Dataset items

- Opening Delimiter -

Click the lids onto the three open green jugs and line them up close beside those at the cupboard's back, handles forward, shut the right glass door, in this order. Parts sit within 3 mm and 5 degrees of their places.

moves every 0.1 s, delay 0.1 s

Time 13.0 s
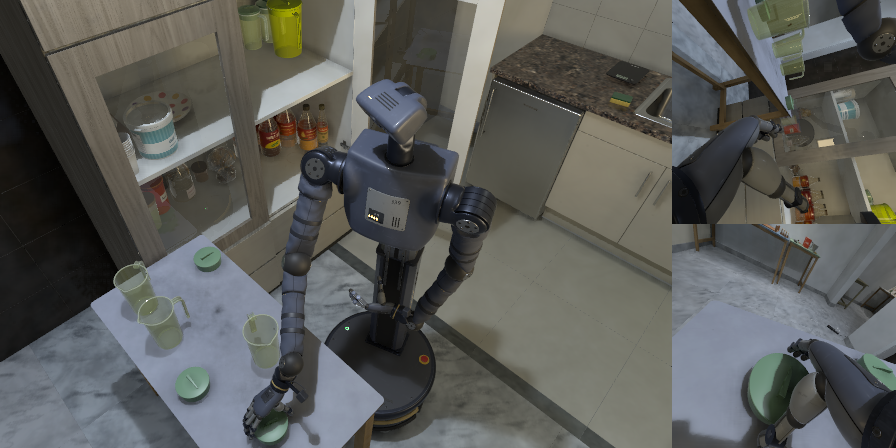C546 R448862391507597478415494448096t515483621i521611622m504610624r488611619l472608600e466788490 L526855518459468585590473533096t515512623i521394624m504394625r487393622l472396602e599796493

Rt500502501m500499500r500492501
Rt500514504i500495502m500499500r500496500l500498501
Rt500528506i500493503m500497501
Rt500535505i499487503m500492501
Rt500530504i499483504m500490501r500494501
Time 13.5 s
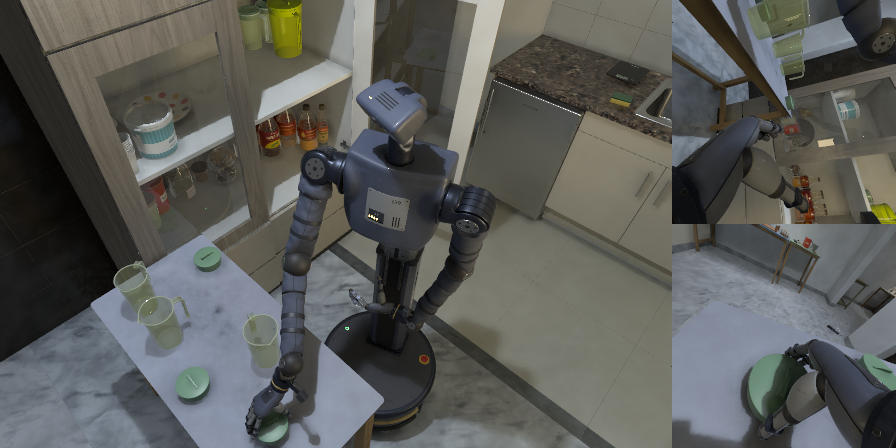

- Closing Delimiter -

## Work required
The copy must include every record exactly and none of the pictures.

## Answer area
Click the lids onto the three open green jugs and line them up close beside those at the cupboard's back, handles forward, shut the right glass door, in this order. Parts sit within 3 mm and 5 degrees of their places.

moves every 0.1 s, delay 0.1 s

Time 13.0 s
C546 R448862391507597478415494448096t515483621i521611622m504610624r488611619l472608600e466788490 L526855518459468585590473533096t515512623i521394624m504394625r487393622l472396602e599796493

Rt500502501m500499500r500492501
Rt500514504i500495502m500499500r500496500l500498501
Rt500528506i500493503m500497501
Rt500535505i499487503m500492501
Rt500530504i499483504m500490501r500494501
Time 13.5 s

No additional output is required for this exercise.